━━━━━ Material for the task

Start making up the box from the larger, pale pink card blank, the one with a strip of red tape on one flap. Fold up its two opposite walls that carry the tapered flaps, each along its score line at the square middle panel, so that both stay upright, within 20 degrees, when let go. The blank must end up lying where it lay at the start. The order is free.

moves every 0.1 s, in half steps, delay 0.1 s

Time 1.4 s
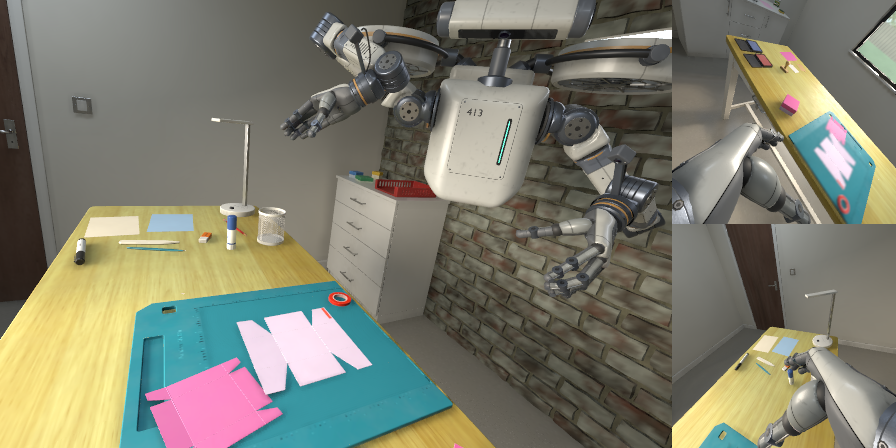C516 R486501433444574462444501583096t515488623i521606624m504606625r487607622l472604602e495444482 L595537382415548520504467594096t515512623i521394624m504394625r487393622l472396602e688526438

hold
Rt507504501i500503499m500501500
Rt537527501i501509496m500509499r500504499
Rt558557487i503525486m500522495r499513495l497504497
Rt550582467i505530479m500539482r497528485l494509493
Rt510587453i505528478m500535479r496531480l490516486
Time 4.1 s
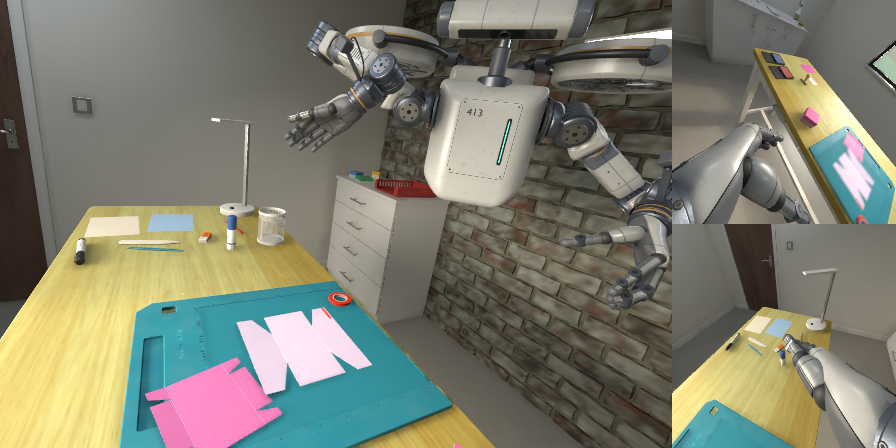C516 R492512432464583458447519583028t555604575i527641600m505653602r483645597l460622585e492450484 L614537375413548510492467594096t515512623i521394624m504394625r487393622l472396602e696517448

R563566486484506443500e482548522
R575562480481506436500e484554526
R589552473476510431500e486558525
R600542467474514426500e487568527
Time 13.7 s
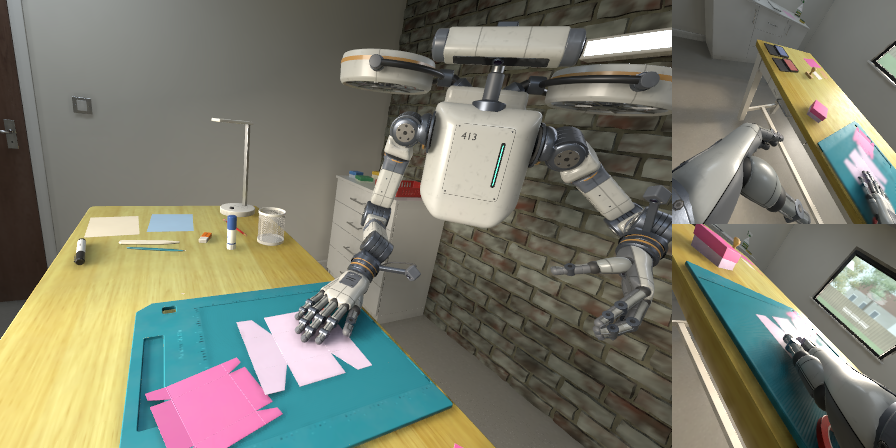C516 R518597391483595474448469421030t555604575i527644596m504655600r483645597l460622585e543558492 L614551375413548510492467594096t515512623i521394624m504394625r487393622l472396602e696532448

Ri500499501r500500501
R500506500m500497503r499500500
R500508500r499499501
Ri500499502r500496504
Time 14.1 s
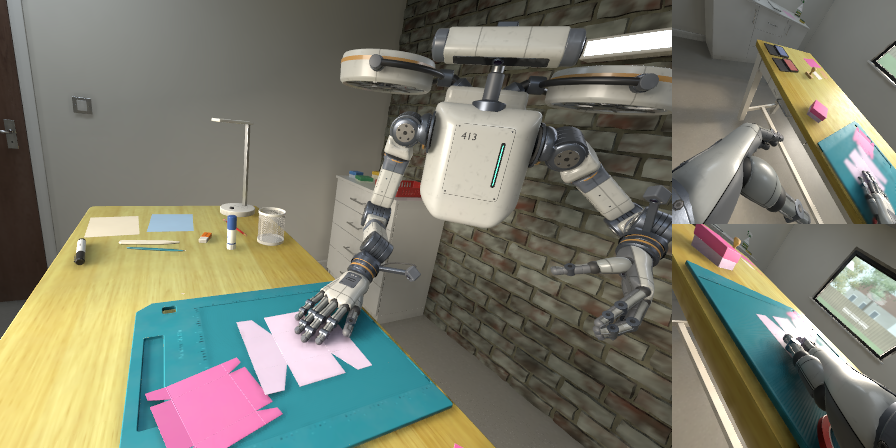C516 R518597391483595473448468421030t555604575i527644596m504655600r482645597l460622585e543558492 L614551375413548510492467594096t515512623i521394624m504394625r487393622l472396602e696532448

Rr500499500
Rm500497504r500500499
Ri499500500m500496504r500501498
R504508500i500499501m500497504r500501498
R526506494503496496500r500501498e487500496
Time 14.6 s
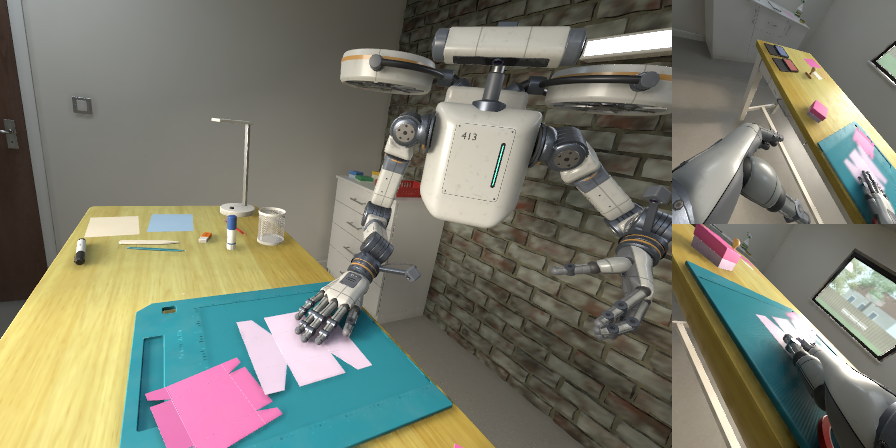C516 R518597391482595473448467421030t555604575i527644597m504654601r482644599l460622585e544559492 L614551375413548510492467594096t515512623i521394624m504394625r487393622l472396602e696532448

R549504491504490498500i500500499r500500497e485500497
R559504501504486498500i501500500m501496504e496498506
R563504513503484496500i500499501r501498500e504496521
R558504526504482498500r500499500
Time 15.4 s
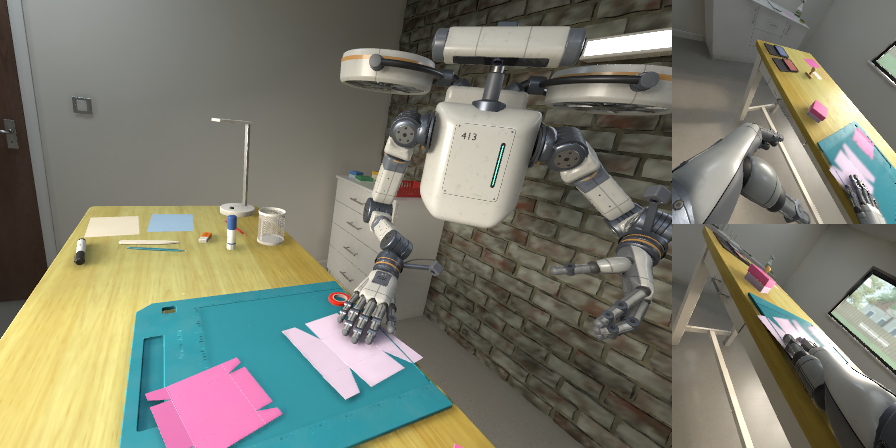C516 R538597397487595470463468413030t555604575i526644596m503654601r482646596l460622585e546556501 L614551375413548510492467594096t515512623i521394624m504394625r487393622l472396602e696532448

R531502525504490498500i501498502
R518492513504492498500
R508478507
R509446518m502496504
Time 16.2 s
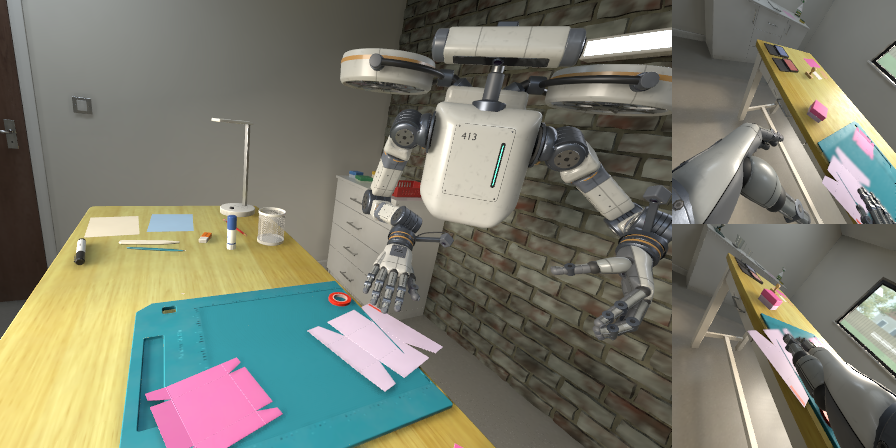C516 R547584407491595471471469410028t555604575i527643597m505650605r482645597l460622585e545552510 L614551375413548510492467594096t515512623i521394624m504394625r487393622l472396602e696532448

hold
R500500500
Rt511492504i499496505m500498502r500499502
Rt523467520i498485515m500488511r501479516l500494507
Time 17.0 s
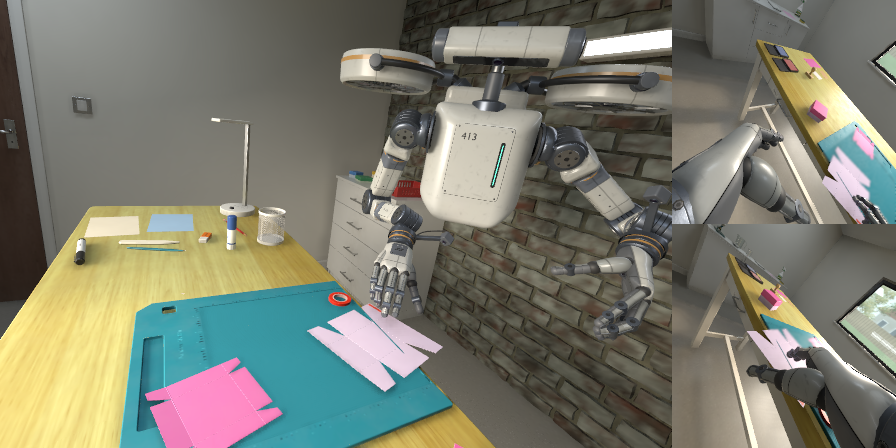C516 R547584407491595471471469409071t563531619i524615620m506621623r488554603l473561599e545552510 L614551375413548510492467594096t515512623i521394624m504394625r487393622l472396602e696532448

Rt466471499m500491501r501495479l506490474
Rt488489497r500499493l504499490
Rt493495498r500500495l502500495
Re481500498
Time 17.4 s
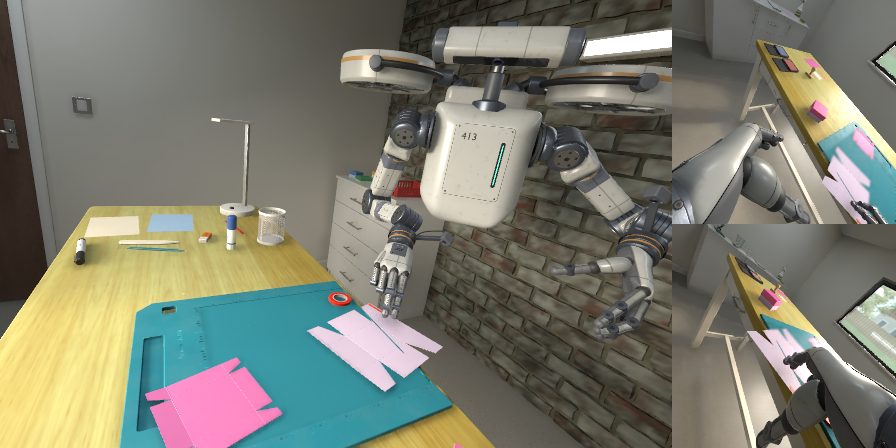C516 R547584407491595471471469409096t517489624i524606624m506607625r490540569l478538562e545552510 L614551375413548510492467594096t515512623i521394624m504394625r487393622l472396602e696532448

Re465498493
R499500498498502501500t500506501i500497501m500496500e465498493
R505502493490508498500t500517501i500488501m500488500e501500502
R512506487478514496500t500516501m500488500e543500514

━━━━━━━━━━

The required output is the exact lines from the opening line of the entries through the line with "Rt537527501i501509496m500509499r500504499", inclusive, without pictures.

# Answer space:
Start making up the box from the larger, pale pink card blank, the one with a strip of red tape on one flap. Fold up its two opposite walls that carry the tapered flaps, each along its score line at the square middle panel, so that both stay upright, within 20 degrees, when let go. The blank must end up lying where it lay at the start. The order is free.

moves every 0.1 s, in half steps, delay 0.1 s

Time 1.4 s
C516 R486501433444574462444501583096t515488623i521606624m504606625r487607622l472604602e495444482 L595537382415548520504467594096t515512623i521394624m504394625r487393622l472396602e688526438

hold
Rt507504501i500503499m500501500
Rt537527501i501509496m500509499r500504499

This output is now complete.